Jim Oliver didn’t dare look at his watch. The Fuhrer was speaking and had been speaking for nearly an hour, thundering about Jewish plots that had brought down the Reich – and completely ignoring the fact that it had been him who’d given the fatal orders; not to invade Britain, not to press the advantage in the North African campaign, to launch an ill-prepared invasion of Russia, to stand at Stalingrad…
“With the application of German will and power, we will crush this Jewish future,” he bellowed. “With our window into the future, we will prevail!”

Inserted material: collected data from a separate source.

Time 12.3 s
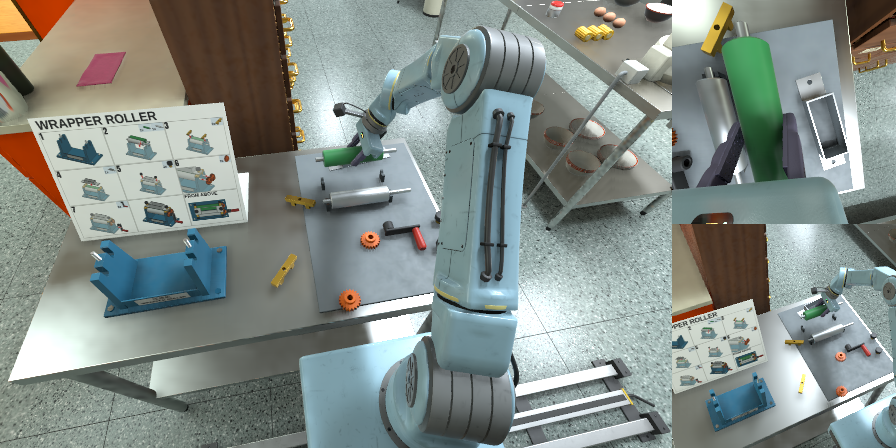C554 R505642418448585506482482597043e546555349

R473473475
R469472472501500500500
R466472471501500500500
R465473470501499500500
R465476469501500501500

His face shifted rapidly as he sat down. Beside him, a fat man clapped noisily, his medals rattling on his ample chest; Herman Goring, head of the Luffwaffe, and now one of the senior Party officials. Around the table, Kesselring, Raeder, Jodl, Manstein and a handful of people he didn’t recognise, listened carefully and raptly. He felt almost as if he had fallen into a snake pit; the Wehrmacht officers eyed the Luffwaffe officers as if they were at war with them, rather than the British and associated minor governments-in-exile. Absently, he wondered what had happened to DeGaulle; had he been on the 1940 Britain when it vanished?
Hitler poked with a single finger at the laptop. “Is there any Jewish science in this?” He demanded, fixing Oliver with his gaze. He shivered; Hitler’s stare wasn’t hostile, it was darkly compelling, inviting him to share in a glorious crusade into darkness. Himmler, however, had carefully briefed him first; there were certain subjects that were never to be mentioned in front of Hitler.